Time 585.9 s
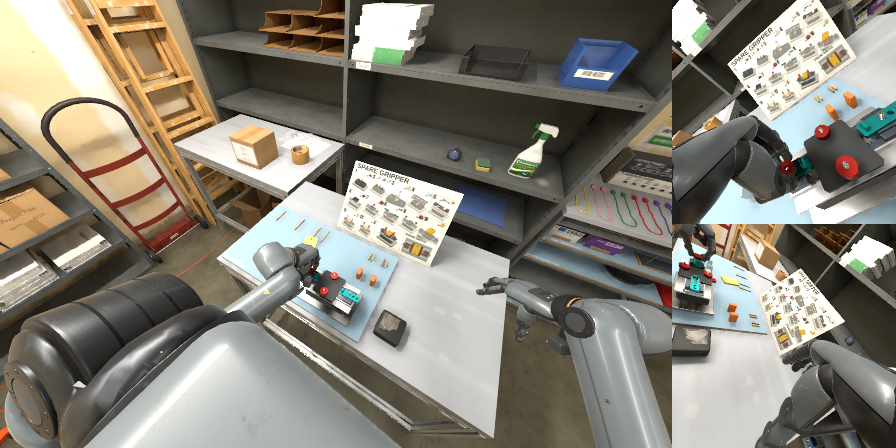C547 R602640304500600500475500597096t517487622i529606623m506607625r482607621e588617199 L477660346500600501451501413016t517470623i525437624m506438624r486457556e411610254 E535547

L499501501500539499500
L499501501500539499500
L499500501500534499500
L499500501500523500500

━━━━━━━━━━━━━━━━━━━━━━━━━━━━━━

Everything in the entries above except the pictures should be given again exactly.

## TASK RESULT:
Time 585.9 s
C547 R602640304500600500475500597096t517487622i529606623m506607625r482607621e588617199 L477660346500600501451501413016t517470623i525437624m506438624r486457556e411610254 E535547

L499501501500539499500
L499501501500539499500
L499500501500534499500
L499500501500523500500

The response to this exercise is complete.